3. Franquicias postales

La idea era recorrer los lugares donde se encontraban los campos mencionados en las cartas del fondo de la CAEERF, especialmente los lugares en los que no quedaban – o apenas – vestigios de dichos campos, para filmar los paisajes actuales. Al mismo tiempo, queríamos localizar y entrevistar a personas que habían pasado por aquellos campos o sus descendientes, con un doble objetivo histórico y sociolingüístico. Para el primero, recoger testimonios directos o secundarios sobre el exilio republicano, la llegada a Francia y la posterior integración; para el segundo, constituir un corpus para estudiar los repertorios plurilingües de los migrantes y la construcción de las identidades lingüísticas en un contexto migratorio (con lenguas en contacto, castellano, catalán, gallego, vasco y francés) y su persistencia (o no) en las generaciones posteriores. Además de grabar estas entrevistas, otro propósito era filmar la lectura de algunas de las cartas por mujeres descendientes de refugiados, en los mismos sitios donde habían existido los campos. De este modo, el lugar, o el no-lugar, adquiere un nuevo significado a través de la lectura de las cartas, cuyas palabras reactivan el pasado a través de la voz de otra generación. La película utilizará este material para componer un relato sobre el exilio español y sus resonancias en el presente.

Por otra parte, el proyecto de instalación prevé proyectar las entrevistas, los espacios filmados y la lectura de las cartas en varias pantallas para que se entremezclen, formando una especie de coro, pero con la posibilidad de escuchar las grabaciones individualmente gracias a auriculares. En la misma sala, podrán verse objetos de la vida cotidiana convertidos en objetos preciosos en el contexto de los campos, así como impresiones agrandadas de huellas de pies, para hacer eco a las numerosas cartas en las que se piden calzados, incluyendo plantillas de pies de niños para indicar la talla (F3). Paralelamente, se imprimirán dibujos infantiles del fondo de la CAEERF en copias gigantes sobre las que se proyectarán archivos audiovisuales que muestran a niños antes de la Guerra Civil Española.

F3. Plantillas de pies de niños mandadas con las peticiones de calzados.
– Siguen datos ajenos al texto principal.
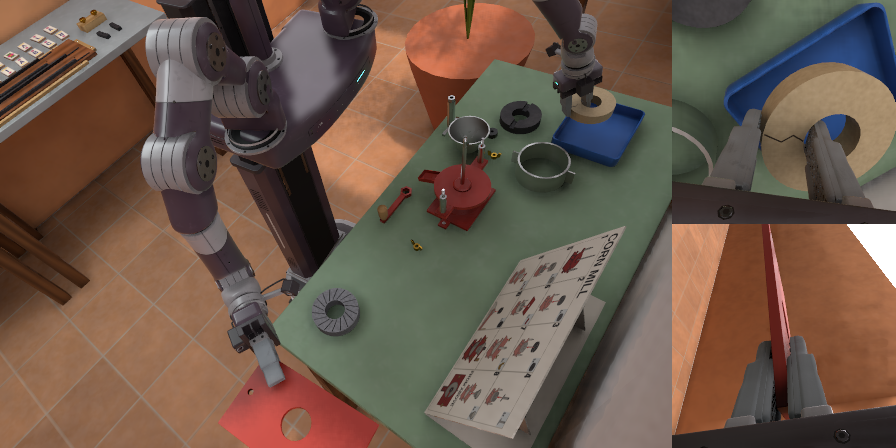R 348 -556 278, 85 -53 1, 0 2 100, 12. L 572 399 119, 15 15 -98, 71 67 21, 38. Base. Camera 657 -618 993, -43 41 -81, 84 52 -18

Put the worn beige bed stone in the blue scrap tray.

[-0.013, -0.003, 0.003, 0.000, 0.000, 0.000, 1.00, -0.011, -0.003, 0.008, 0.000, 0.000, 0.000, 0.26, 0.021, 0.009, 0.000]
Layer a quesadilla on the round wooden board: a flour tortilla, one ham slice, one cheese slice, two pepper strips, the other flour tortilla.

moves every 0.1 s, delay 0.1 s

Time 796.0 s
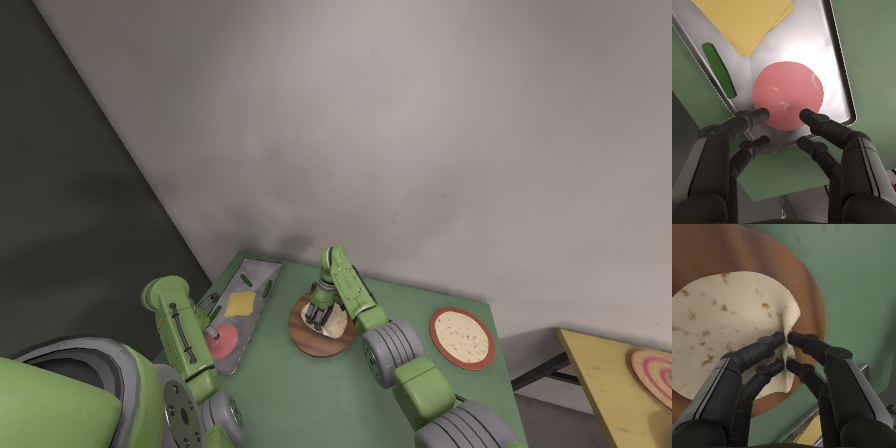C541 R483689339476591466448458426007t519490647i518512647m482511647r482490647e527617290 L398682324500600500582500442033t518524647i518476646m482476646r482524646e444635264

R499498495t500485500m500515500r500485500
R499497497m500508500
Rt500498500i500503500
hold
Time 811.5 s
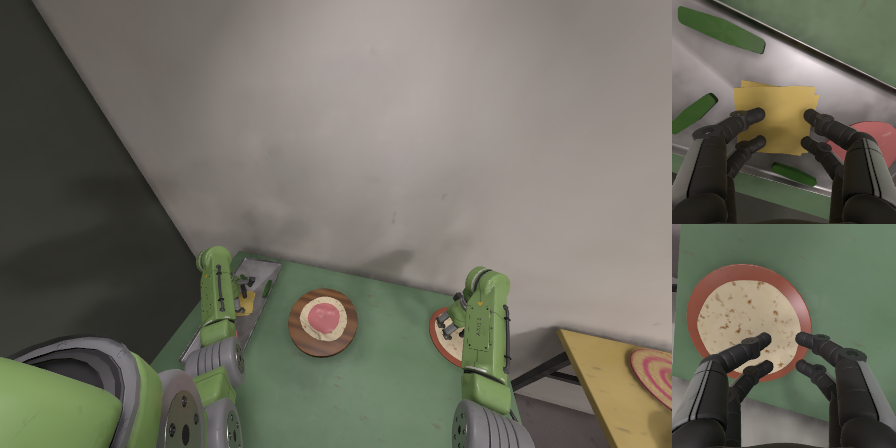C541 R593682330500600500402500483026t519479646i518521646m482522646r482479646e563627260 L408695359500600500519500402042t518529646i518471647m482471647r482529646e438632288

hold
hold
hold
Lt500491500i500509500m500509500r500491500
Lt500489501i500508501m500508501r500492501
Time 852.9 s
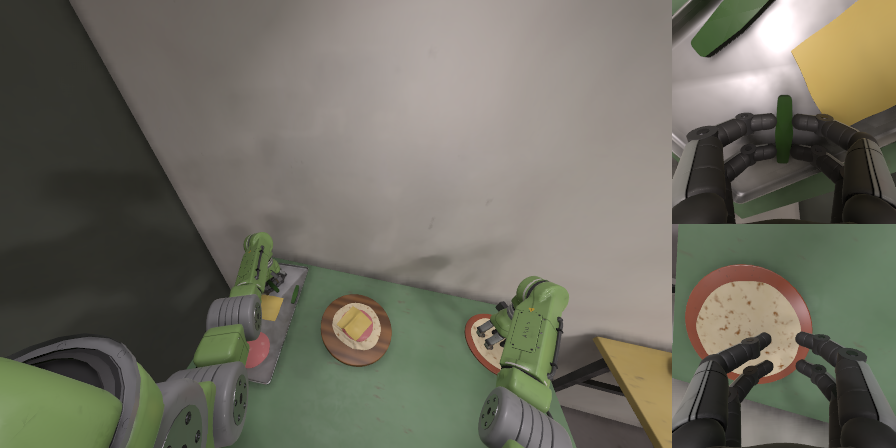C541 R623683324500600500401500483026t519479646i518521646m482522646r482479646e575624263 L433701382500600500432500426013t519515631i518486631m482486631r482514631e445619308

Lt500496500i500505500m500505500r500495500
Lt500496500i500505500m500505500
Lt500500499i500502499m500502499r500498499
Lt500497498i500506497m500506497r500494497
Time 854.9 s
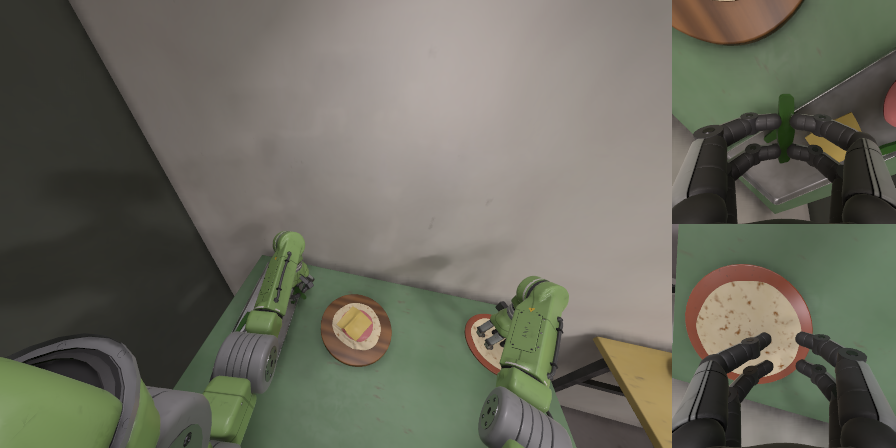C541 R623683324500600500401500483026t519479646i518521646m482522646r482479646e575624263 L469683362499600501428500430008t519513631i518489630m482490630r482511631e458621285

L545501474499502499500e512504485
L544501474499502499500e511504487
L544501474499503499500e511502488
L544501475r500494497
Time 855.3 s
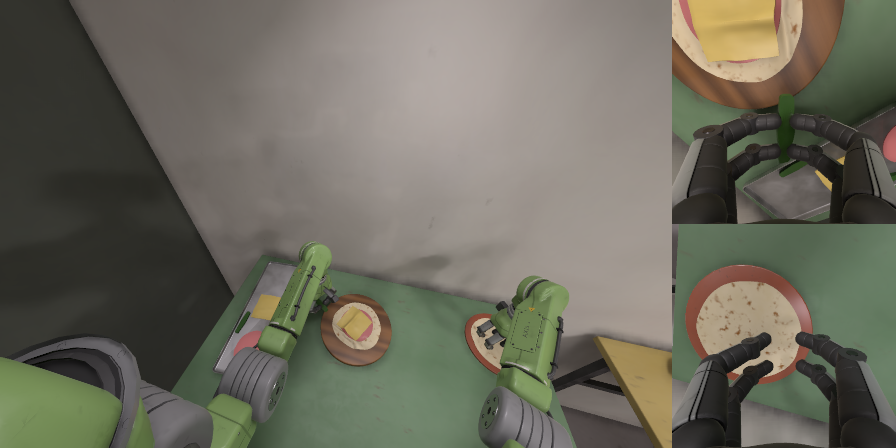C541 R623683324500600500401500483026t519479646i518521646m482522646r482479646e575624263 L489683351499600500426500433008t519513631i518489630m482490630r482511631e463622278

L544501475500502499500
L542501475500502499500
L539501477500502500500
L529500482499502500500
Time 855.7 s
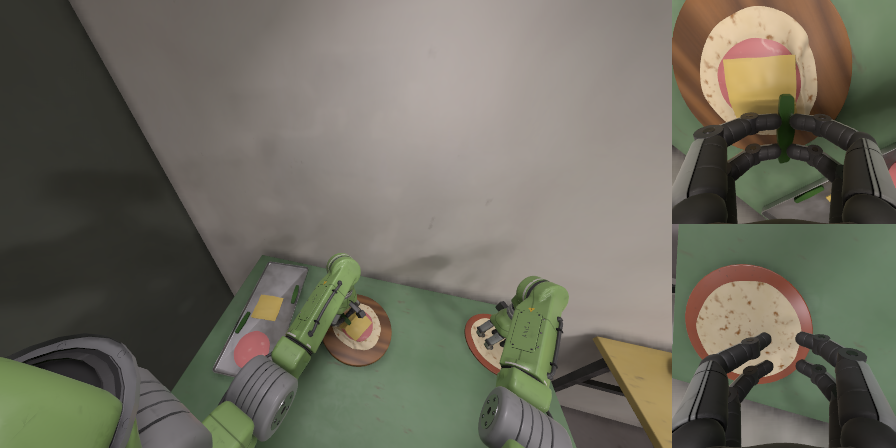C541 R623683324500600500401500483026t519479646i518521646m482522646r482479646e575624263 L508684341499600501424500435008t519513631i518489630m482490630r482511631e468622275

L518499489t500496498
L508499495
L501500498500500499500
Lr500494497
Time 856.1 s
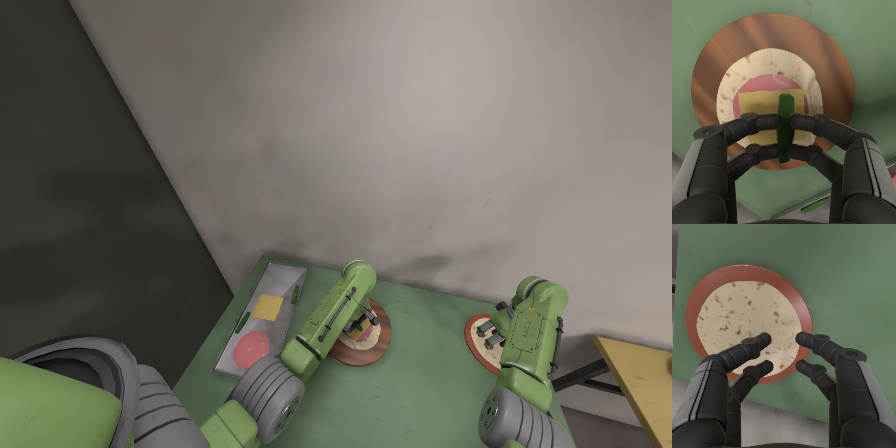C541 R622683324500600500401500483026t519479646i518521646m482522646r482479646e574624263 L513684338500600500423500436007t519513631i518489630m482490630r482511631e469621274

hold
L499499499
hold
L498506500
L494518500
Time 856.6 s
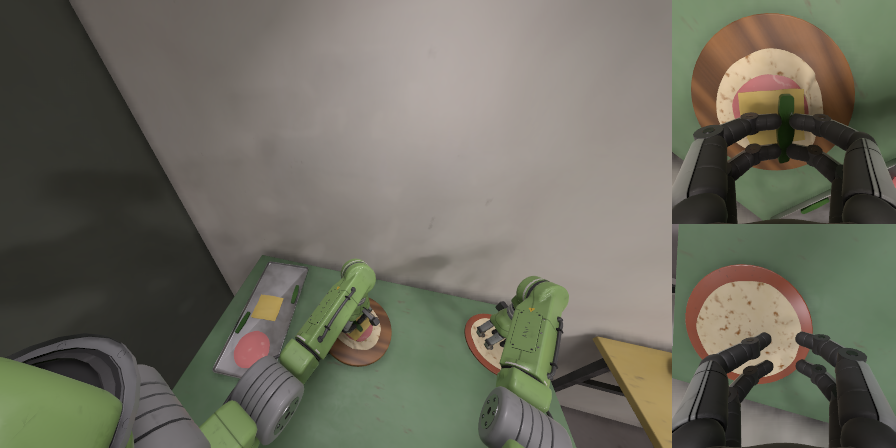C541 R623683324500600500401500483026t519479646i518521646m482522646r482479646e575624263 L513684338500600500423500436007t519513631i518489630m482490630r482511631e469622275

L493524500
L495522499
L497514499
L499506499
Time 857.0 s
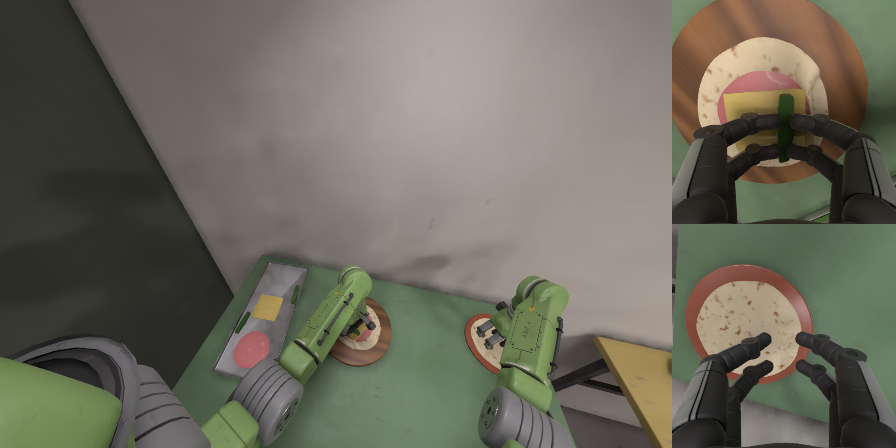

©Archives Nationales Pierrefitte-sur-Seine

 

Con esta trama, solicité en 2022 una ayuda de la EUR (École Universitaire de Recherche / Escuela universitaria de investigación) ArTeC[27] cuyo formulario exigía ponerle un título específico al proyecto. Así surgió el de Franquicias postales, entonces provisional pero que acabó imponiéndose. Además de los colaboradores institucionales de CAREXIL-FR conseguimos el apoyo y la participación de EUROM (European Observatory On Memories[28]), y con una primera ayuda de ArTeC de 6000€ pudimos iniciar la primera fase de rodaje. No voy a detallar aquí todas las peticiones de ayuda siguientes que hemos realizado desde la fecha, me limitaré a indicar que varían entre 2000€ y 10000€ para la más importante, otorgada por la Secretaría de Estado de Memoria Democrática en 2025. Ni que decir tiene que el presupuesto (menos de 40 000€ en cinco años), obtenido a cuentagotas, es ínfimo respecto al coste de producción real de semejante proyecto, dado que tiene que incluir los sueldos (más valdría hablar en este caso de indemnizaciones) de la directora, de un cámara y un técnico de sonido, sus desplazamientos y alojamientos, y los de las tres investigadoras involucradas, aunque no participamos siempre las tres en los rodajes). Si me paro en estos pormenores, es para subrayar las dificultades materiales con las que nos encontramos a la hora de lanzarnos en estos proyectos híbridos, que no entran en los circuitos habituales de producción artística ni en los académicos. Salvo en el caso de la EUR ArTeC, dedicada a la investigación-creación, no existen muchas instituciones para las que este tipo de proyectos constituyen el centro de sus ofertas de financiación.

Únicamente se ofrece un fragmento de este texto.